Moving on the function erased_sector_bitflips(), there is a check to count number of bit flips in data and OOB areas of an empty page. This function decides if this page needs to be further corrected by ELM or not.
|
for (i = 0; i < info->nand.ecc.size; i++) {
flip_bits += hweight8(~data[i]);
}
for (i = 0; i < info->nand.ecc.bytes - 1; i++) {
flip_bits += hweight8(~oob[i]);
}
|
Notice that when it loops over the bytes of OOB, we skip the last byte of ECC in OOB.
This is ok for BCH4, BCH8, as their defined ECC byte size is (size +1),
but results in the last byte of ECC of BCH16 being ignored for checks, thus, corrections.

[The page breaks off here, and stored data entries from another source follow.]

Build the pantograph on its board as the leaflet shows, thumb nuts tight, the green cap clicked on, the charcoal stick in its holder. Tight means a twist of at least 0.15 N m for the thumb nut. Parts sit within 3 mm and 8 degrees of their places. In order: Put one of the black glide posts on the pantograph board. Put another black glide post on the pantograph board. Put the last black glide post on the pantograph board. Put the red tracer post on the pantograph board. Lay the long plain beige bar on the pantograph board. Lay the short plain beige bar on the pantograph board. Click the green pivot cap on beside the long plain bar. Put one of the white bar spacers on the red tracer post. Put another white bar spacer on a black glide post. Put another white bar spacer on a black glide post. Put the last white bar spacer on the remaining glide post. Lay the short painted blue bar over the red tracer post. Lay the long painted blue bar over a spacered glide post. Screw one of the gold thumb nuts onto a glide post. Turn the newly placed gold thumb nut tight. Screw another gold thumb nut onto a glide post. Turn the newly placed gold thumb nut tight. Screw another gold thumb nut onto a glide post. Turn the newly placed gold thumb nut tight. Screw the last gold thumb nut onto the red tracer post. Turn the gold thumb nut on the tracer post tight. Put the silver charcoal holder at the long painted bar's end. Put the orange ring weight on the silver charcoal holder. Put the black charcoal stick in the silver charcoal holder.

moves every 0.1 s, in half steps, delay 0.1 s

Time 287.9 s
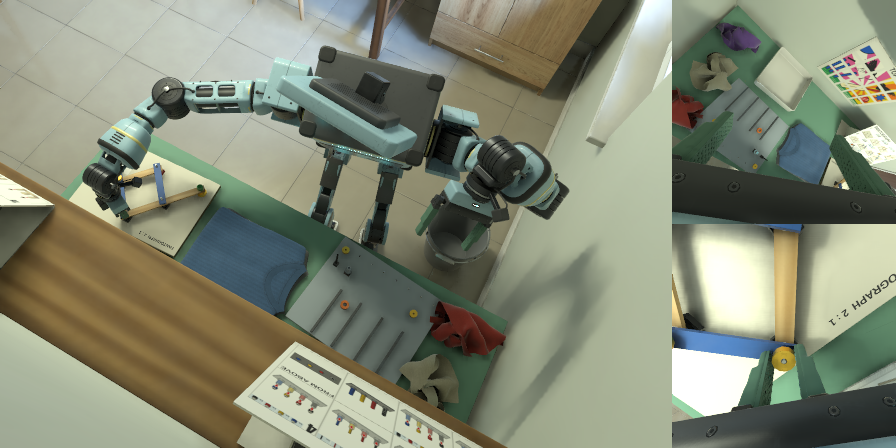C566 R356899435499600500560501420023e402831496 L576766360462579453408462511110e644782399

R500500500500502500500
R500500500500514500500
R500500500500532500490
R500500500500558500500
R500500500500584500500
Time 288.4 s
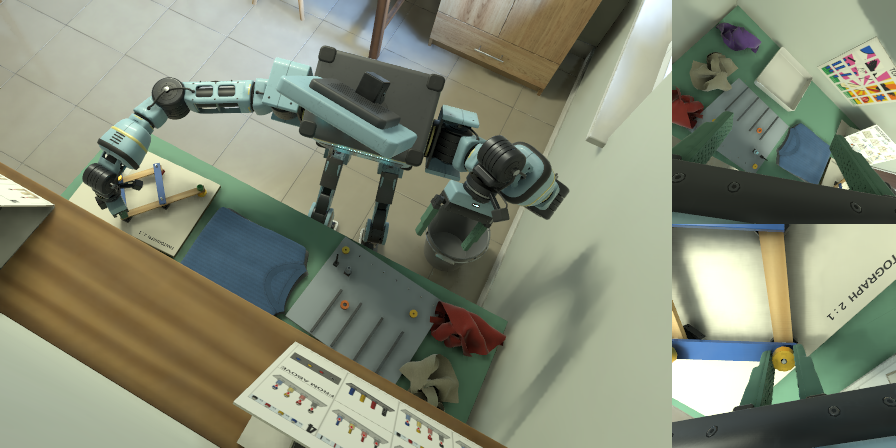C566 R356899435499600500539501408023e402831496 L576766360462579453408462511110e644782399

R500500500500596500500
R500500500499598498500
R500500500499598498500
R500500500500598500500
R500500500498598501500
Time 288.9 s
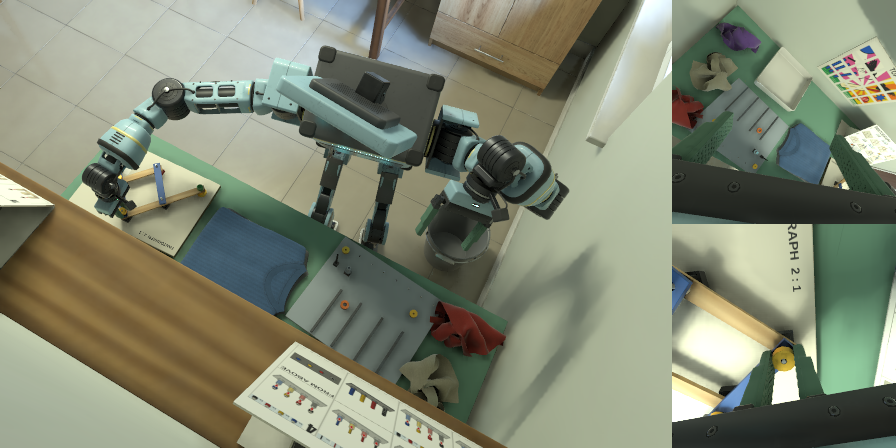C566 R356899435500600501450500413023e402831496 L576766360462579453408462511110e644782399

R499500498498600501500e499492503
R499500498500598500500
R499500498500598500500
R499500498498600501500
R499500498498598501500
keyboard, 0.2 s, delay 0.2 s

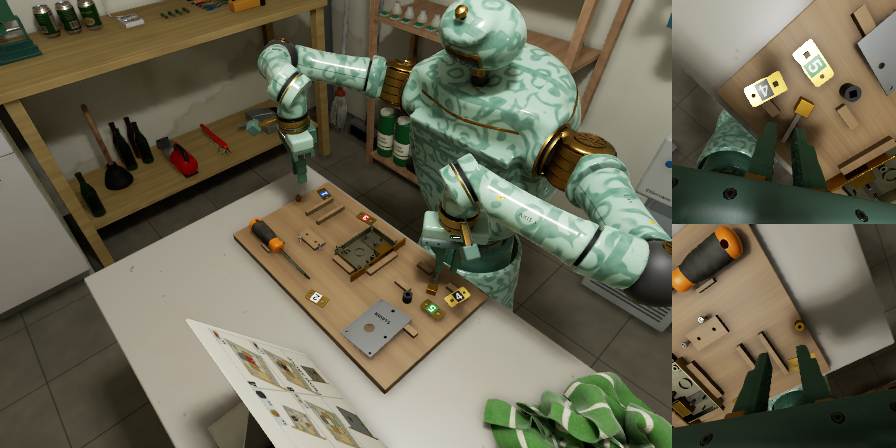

For now, we just added a conditional check in this function:
|
if(info->ecc_opt == OMAP_ECC_BCH16_CODE_HW)
bytes = info->nand.ecc.bytes;
else
bytes = info->nand.ecc.bytes - 1;
for (i = 0; i < bytes; i++) {
flip_bits += hweight8(~oob[i]);
}
|
Do you think this wrong size is affecting other areas of the driver too?
Regards